The best-paid commodity traders at a bank will earn $10 million a year, five times more than in 2002, Principal Search's Chrispin said. The top traders at energy companies such as BP Plc and Electricite de France SA would earn at least 80 percent more if they left to join Wall Street, estimated Jama at Napier Scott.
BP Chief Executive Officer Tony Hayward said in July the company won't pay ``silly sums of money'' to retain traders as Europe's second-largest oil company loses people to banks.
``While some banks may have implemented hiring freezes across the board, this hasn't been the case for Barclays,'' said Barclays's Jones. ``The war for talent is alive and well in commodities.''
More at Risk
The London-based bank is eliminating positions at its Equifirst U.S. subprime unit and at its U.K. credit-card business. Barclays, the U.K.'s third-largest bank, expects to increase its commodity headcount by 20 percent to 300 next year. Barclays Capital is the investment banking unit of Barclays Plc.
Morgan Stanley is giving its commodities traders more opportunities to profit by risking the company's money. On any given day during the quarter ended Aug. 31, the firm's so-called value at risk, or the amount it could lose in one day's trading, totaled $36 million, up $3 million from the prior period and double the amount the company reported for foreign exchange, the company said in a Securities and Exchange Commission filing.

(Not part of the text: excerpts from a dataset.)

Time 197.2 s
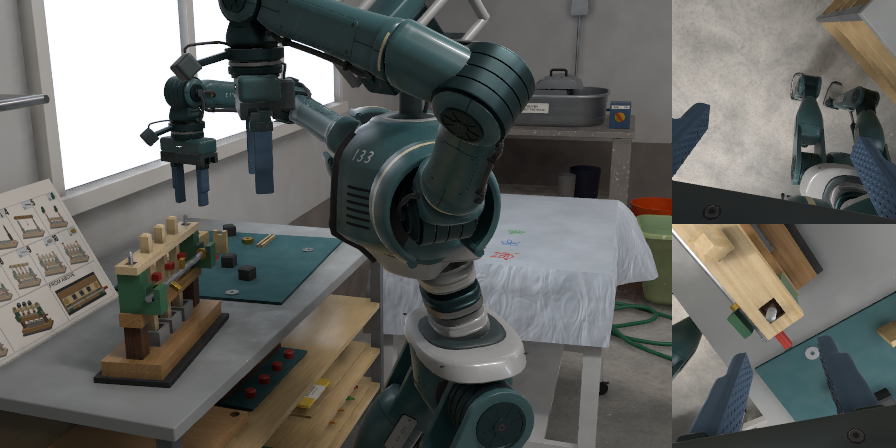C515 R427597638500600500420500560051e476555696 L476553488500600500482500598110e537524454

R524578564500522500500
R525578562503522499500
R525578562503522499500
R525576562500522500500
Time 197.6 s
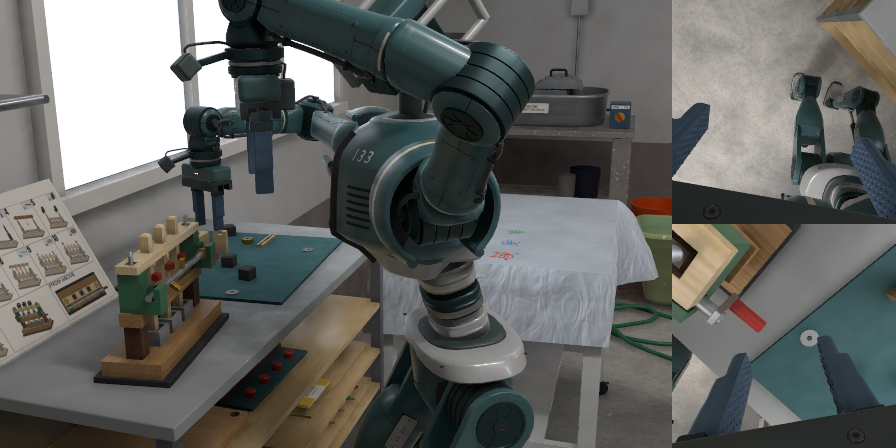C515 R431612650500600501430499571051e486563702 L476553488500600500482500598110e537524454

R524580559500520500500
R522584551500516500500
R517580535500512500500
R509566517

Lehman increased its risk to $8 million a day from $7 million in the previous quarter, also more than the company had in currencies, its SEC filings show.

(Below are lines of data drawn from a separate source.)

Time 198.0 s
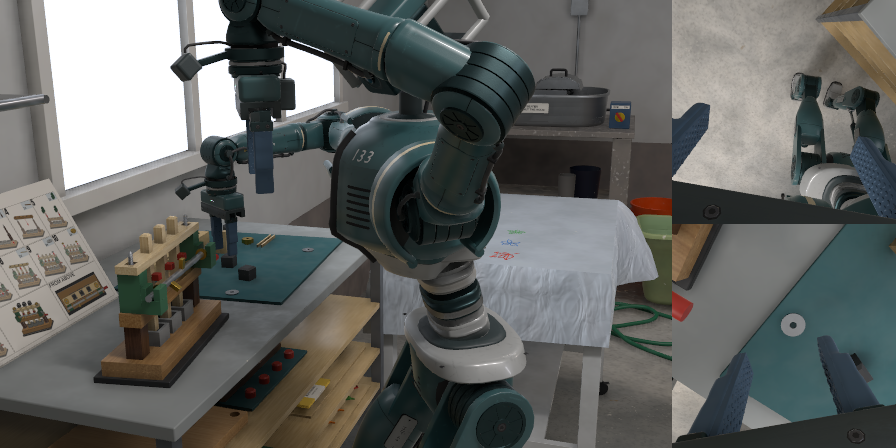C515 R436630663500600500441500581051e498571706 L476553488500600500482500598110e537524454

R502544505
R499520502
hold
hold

JPMorgan has added 30 people to its commodities group since June, taking the total to 170, Masters said.
`Strengthen Case'
The decline of the subprime mortgage market ``hasn't and isn't likely to impact our growth plans for commodities,'' Masters, 38, said. ``In fact, it's strengthened the case for commodities as an asset class.''
JPMorgan plans to eliminate 10 percent of the group that finances leveraged buyouts and packages debt into securities. Masters said she plans to expand its commodity group 30 percent in the next year.
Futures markets for oil, copper and shipping show traders and analysts anticipate prices will decline in the next year, raising concern that the bull market will end.
``When interest in the markets starts to peter away, you will see who is committed,'' said Frank Feenstra, a managing director at Greenwich Associates, a Greenwich, Connecticut-based consultant to the financial services industry. ``It may be harder for those who are just starting in the business and who have not made any money yet to justify their existence when the commodity markets turn.''
Chasing Goldman
U.S. securities firms employed about 803,700 workers in December 2006, up from 790,600 a year earlier, according to Bureau of Labor Statistics data compiled by the Securities Industry and Financial Markets Association.
Credit Suisse Group, UBS and Lehman are among the banks that expanded into commodities during the past three years to help protect clients from airlines to manufacturers against swings in costs for raw materials. They are also out to grab market share from Goldman Sachs and Morgan Stanley, the biggest commodities traders on Wall Street.
``Our business plans over the next 12 to 18 months are ambitious and our hiring plans reflect that,'' said Adam Knight, 33, who heads Credit Suisse's metals-trading alliance with Glencore International AG. He declined to say how many people are in the bank's commodities unit.